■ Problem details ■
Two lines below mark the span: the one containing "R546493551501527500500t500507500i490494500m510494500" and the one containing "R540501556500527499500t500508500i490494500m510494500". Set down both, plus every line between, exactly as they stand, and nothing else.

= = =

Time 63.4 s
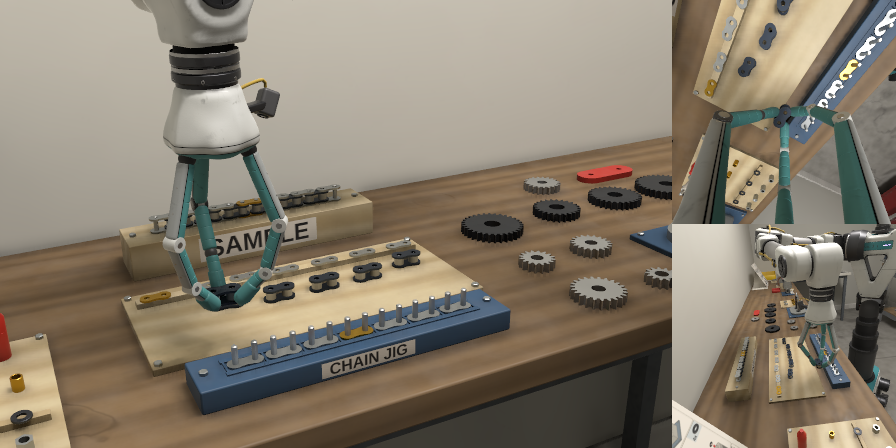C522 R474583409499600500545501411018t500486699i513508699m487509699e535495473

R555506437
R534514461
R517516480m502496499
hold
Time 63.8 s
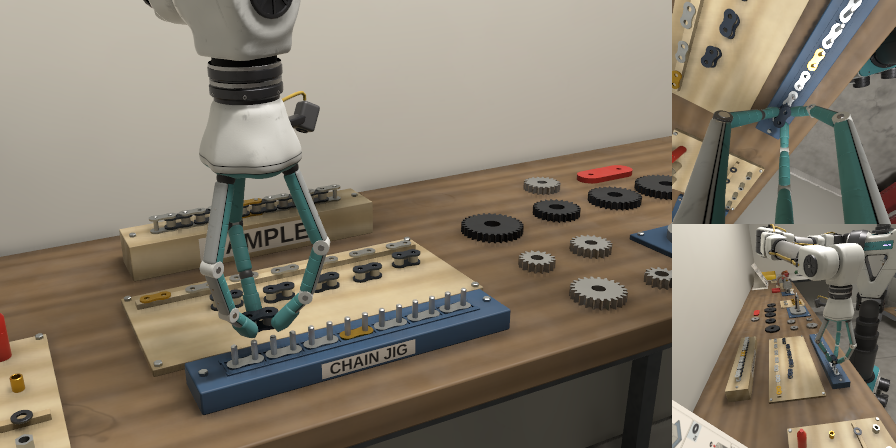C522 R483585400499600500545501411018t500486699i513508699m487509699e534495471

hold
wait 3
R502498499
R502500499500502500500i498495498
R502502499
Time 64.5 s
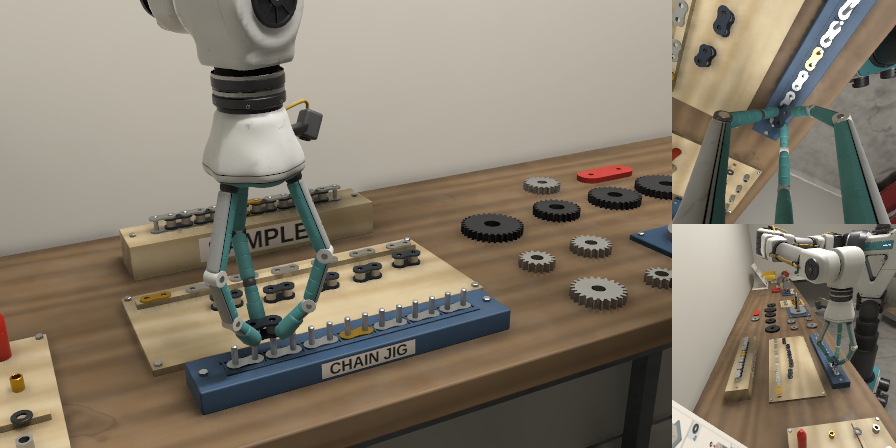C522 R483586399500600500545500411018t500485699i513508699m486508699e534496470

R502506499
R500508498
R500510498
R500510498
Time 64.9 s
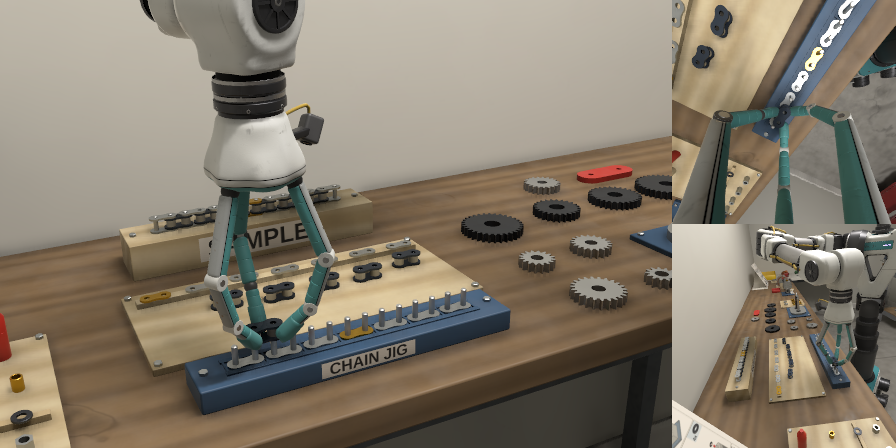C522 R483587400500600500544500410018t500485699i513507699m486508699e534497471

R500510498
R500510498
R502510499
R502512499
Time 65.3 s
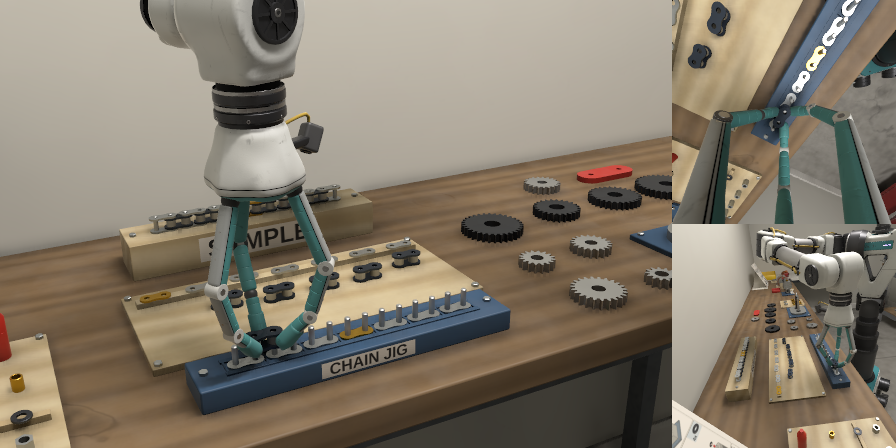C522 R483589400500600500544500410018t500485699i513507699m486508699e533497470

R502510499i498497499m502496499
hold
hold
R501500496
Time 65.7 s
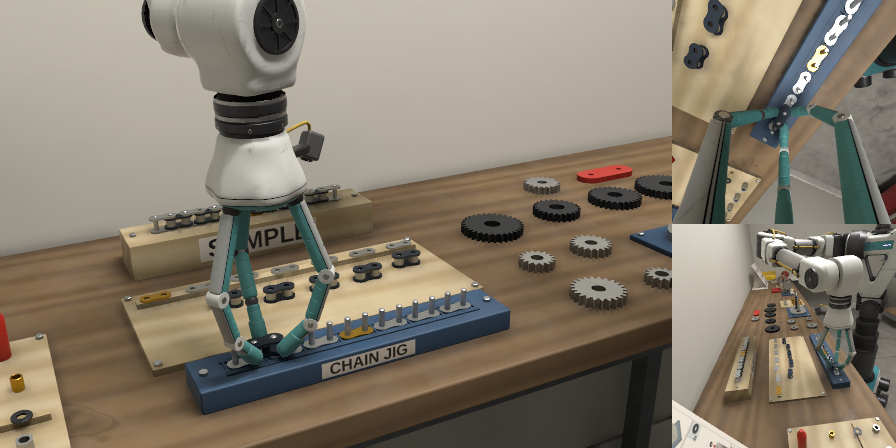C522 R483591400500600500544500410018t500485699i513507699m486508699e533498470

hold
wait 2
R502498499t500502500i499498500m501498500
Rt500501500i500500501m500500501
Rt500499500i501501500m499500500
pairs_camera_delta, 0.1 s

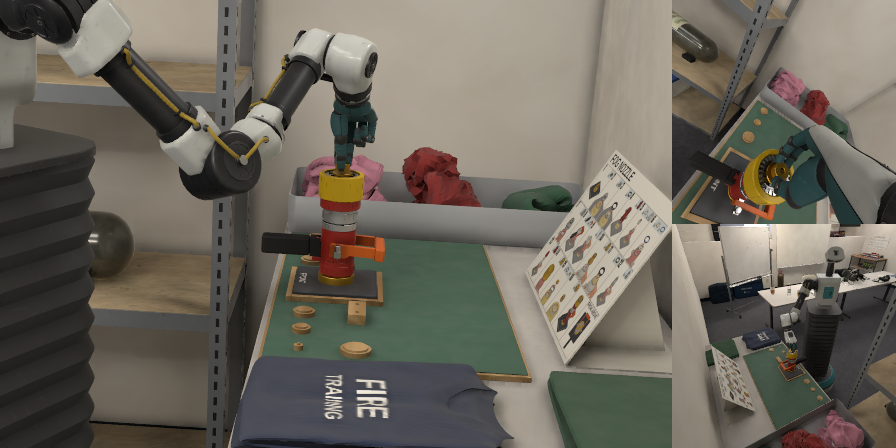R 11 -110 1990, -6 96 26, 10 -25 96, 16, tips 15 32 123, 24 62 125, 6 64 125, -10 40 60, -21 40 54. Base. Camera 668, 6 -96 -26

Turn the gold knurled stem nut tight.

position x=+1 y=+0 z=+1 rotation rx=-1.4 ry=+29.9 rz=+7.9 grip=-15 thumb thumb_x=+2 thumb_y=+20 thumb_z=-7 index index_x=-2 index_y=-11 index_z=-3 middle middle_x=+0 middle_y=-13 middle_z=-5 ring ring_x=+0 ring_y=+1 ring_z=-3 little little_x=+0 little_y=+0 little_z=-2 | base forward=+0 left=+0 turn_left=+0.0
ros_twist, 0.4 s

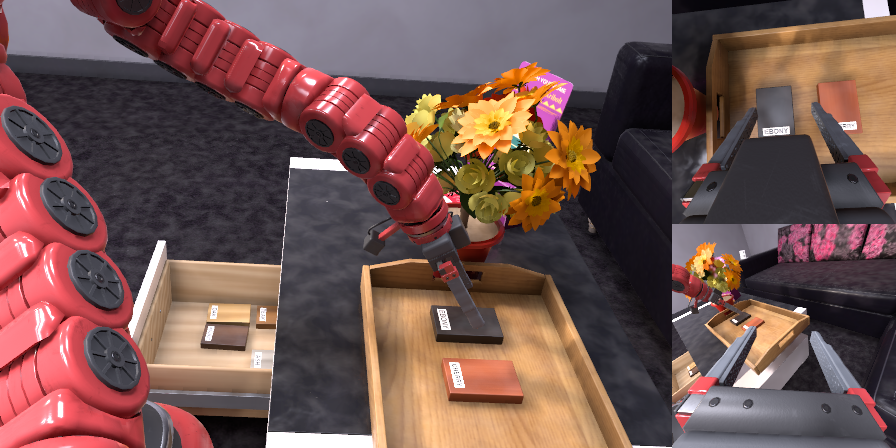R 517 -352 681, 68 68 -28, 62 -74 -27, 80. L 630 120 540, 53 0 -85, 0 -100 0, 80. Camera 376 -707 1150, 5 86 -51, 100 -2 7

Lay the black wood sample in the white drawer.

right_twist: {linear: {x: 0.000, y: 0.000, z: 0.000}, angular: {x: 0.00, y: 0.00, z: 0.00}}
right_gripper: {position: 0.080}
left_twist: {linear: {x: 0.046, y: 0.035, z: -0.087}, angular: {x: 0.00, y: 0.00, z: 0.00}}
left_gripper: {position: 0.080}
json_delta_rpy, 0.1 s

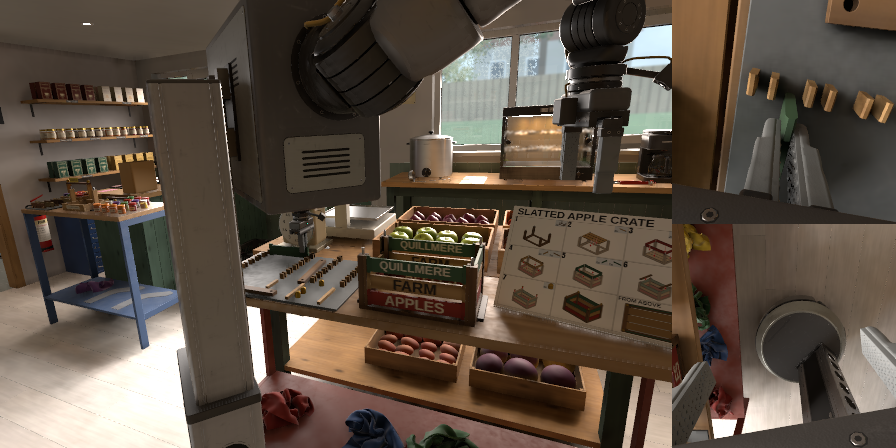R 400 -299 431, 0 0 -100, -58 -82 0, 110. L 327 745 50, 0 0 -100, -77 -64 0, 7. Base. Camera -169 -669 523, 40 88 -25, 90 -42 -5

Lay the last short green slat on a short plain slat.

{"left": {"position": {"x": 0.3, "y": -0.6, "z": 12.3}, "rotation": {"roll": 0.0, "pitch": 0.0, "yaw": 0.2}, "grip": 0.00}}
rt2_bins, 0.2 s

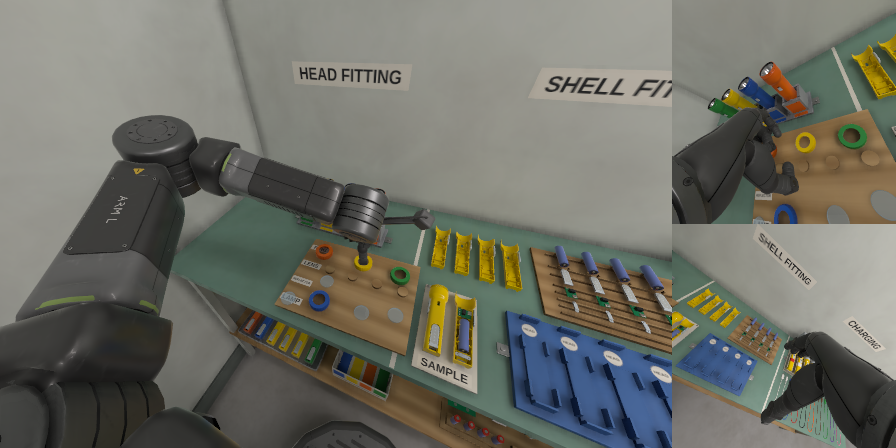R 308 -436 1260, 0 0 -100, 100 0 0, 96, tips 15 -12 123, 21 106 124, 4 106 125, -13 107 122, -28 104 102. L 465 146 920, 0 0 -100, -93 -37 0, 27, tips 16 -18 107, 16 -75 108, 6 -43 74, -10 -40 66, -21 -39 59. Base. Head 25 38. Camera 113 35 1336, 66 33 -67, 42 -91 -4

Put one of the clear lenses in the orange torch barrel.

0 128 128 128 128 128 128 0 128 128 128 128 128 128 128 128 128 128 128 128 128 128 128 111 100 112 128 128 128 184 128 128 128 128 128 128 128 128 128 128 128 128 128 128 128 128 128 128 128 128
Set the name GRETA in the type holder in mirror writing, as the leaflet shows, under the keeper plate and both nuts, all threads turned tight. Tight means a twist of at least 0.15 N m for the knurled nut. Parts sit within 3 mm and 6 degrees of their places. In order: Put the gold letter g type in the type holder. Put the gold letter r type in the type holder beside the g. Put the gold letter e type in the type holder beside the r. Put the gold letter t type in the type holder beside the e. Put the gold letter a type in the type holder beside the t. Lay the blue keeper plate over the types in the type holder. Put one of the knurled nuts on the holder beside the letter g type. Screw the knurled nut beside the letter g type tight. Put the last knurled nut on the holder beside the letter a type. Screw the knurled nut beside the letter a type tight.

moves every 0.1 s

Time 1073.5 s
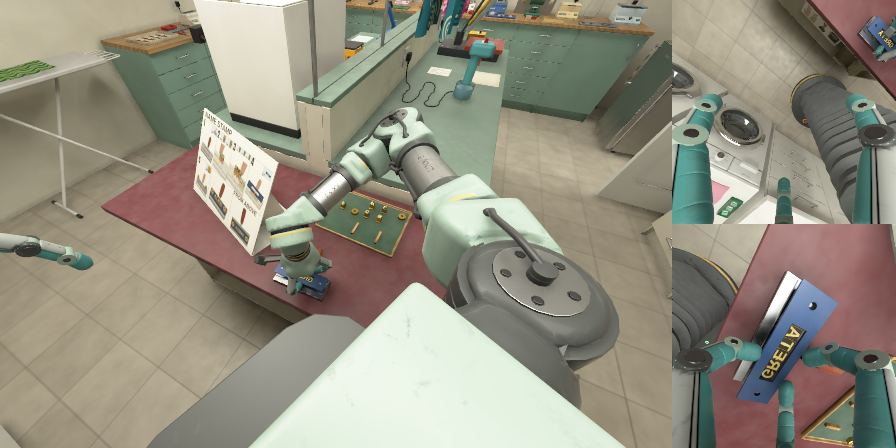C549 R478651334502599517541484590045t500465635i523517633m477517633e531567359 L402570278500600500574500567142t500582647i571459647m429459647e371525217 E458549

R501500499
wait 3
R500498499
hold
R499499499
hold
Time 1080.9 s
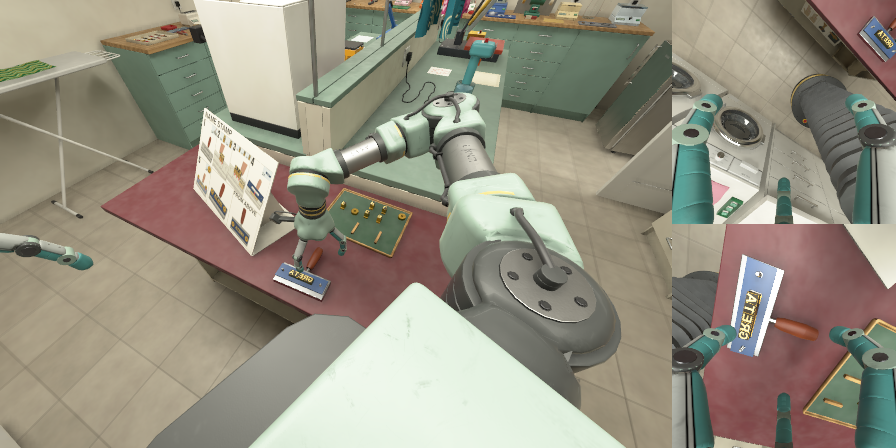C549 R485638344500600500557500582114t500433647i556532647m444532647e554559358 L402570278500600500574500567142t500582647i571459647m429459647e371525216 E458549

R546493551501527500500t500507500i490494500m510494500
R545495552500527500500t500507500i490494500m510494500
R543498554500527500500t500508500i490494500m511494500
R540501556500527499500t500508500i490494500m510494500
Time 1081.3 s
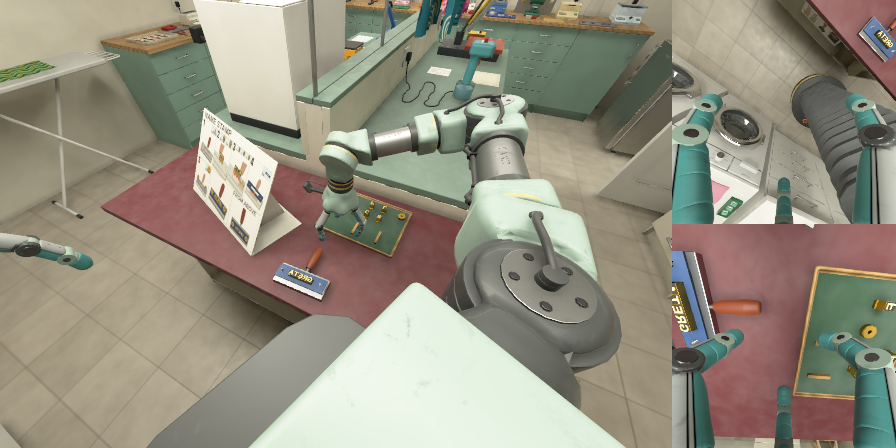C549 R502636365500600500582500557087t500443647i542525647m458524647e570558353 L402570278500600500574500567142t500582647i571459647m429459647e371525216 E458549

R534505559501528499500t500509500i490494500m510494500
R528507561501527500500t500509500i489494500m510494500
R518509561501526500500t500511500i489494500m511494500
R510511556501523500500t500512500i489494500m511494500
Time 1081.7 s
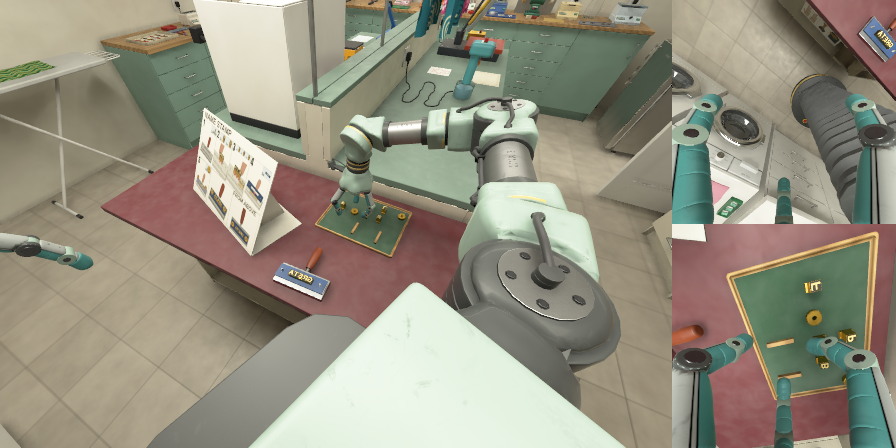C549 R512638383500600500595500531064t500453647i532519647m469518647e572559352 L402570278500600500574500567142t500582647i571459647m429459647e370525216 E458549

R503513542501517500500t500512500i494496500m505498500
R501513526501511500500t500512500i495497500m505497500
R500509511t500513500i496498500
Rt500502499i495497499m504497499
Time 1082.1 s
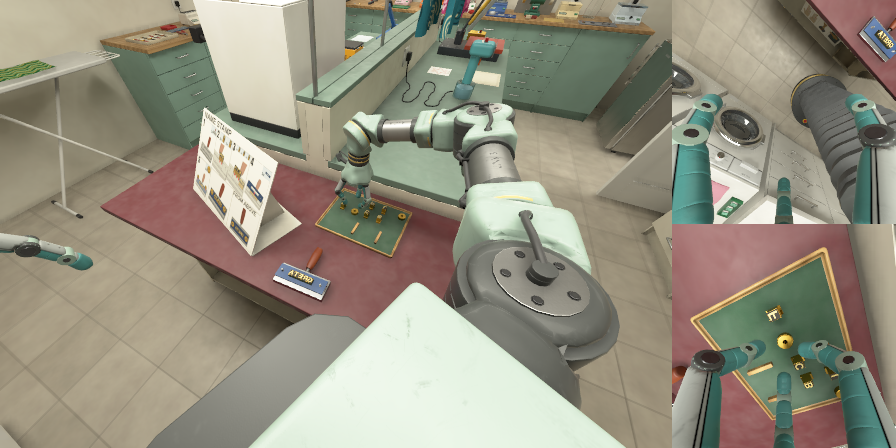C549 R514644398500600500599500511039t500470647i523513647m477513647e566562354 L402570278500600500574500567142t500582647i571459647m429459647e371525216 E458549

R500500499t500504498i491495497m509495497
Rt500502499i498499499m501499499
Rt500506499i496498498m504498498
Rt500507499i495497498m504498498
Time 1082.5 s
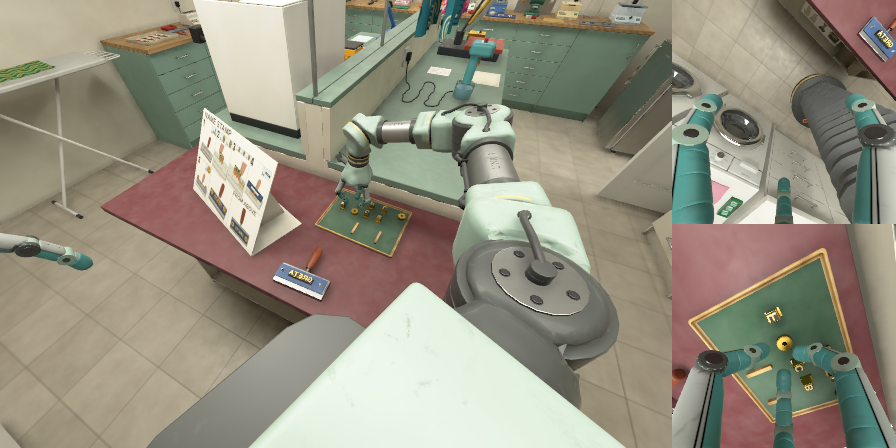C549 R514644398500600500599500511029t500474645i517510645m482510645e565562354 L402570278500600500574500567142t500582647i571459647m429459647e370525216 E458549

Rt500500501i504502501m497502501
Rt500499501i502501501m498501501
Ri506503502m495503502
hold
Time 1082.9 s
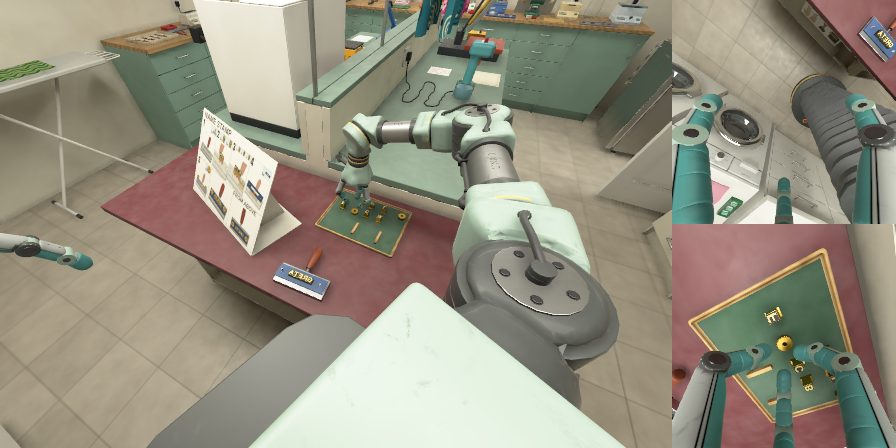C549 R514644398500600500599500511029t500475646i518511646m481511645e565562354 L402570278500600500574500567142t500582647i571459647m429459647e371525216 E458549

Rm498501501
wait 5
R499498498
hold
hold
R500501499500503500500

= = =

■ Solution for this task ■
R546493551501527500500t500507500i490494500m510494500
R545495552500527500500t500507500i490494500m510494500
R543498554500527500500t500508500i490494500m511494500
R540501556500527499500t500508500i490494500m510494500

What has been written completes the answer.